The Towaco native had all of her comforts in knowing she was part of a group that spent its free time reaching out to help a town that has no clean, potable drinking water and suffers from illnesses associated with consuming the polluted river water.

From March 14 through March 22, Diaz and six other members of the Rowan chapter of Engineers Without BordersTM spent their time assessing La Ceiba-a town that is home to 463 people in El Salvador, Central America.

EWB-USATM is a non-profit organization committed to designing and implementing engineering projects in developing communities around the world. Such projects include renewable energy, clean water supplies and sustainable enterprise development. The organization's volunteers also include individuals with backgrounds in business, journalism, health and education, according to the organization.

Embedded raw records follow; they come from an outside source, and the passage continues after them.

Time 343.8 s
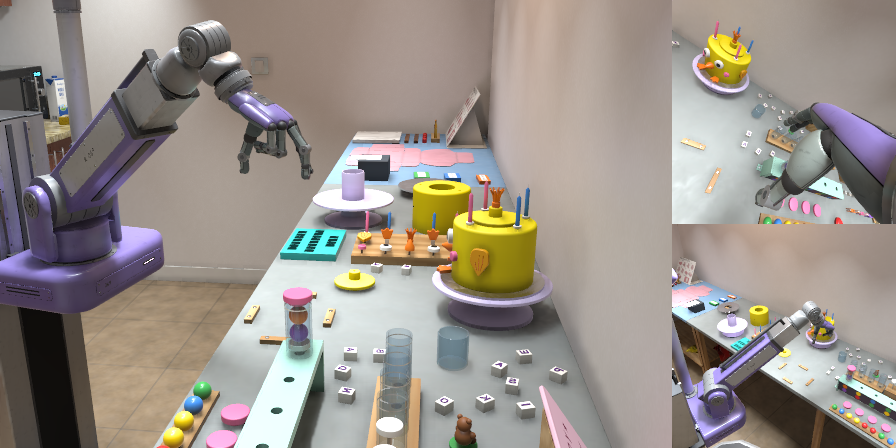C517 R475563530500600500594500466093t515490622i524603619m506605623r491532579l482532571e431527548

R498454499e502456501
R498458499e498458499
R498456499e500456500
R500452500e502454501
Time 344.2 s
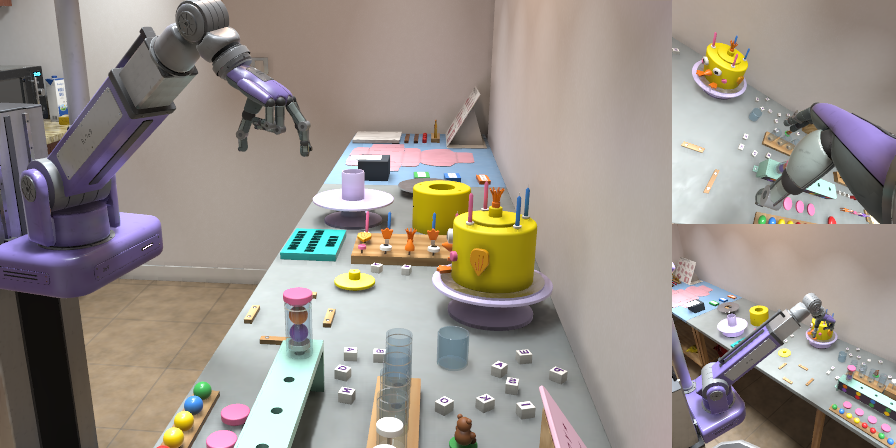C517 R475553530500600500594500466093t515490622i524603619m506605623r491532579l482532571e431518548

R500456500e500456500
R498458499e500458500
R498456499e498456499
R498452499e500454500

The town currently relies on a polluted river and shallow, hand-dug wells as its main source of water. The exhausting labor of gathering water for daily use takes many hours, and water is scarce in the four-month-long dry season each year.

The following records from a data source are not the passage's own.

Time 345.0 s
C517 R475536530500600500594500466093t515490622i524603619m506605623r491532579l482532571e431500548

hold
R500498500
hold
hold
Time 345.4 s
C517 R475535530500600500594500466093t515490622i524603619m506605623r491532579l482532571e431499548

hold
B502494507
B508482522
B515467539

The town's dilemma became apparent to Rowan EWBTM when a Peace Corps volunteer reached out to the members. In May 2007, several Rowan EWB members traveled to La Ceiba for the initial assessment, which consisted of land surveying, water quality testing, and interacting with community members to understand their needs.

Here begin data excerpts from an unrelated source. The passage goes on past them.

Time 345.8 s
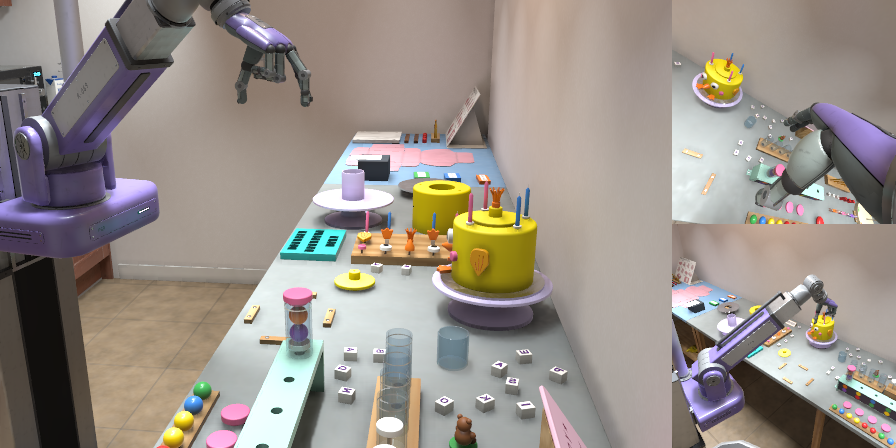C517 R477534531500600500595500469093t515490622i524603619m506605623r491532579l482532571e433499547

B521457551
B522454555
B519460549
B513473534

Through this trip, members of EWBTM learned that because the townsfolk ingest the unsanitary water, as many as 34 children have died, and much of the town population has suffered intestinal and digestive illnesses.

"My biggest accomplishment on this trip was getting over my language barrier. I grew up speaking Spanish but I lost my confidence speaking it as I got older. After that, I felt a huge disconnection from my peers and my heritage, and I feared being judged. This trip made me realize how much of a blessing it is to know a foreign language so well," Diaz said.

Diaz used her Spanish language to help her team communicate with the townsfolk. She worked with two other EWB Spanish-speakers to help educate the town about water sanitation, traveling house to house to illustrate how to purify the water supply. Diaz also helped to translate questions the engineers needed answered by the community.

"The people there had so little but they were so happy. An elderly woman who was walking down the road one morning while we were working stopped, gave me a big smile and just opened her arms. She immediately hugged me. She really appreciated us being there," Diaz said.

"The trip really taught me how lucky we are to have what we do in the U.S. But in La Ceiba, life is so simple, untouched by clutter and chaos. The air was fresh, and the scenery amazing. I would go back in a heartbeat. It was truly an eye-opening experience that I will always remember," she said.

Rowan's EWBTM chapter currently is working on another project with a community in Senegal, West Africa, in an effort to provide it with clean drinking water. The group hopes to travel to this village in the summer. Past Rowan EWBTM projects have included developing a potable-water distribution system in the Honduran community of Mataderos and installing a water distribution system in Pateung, Thailand.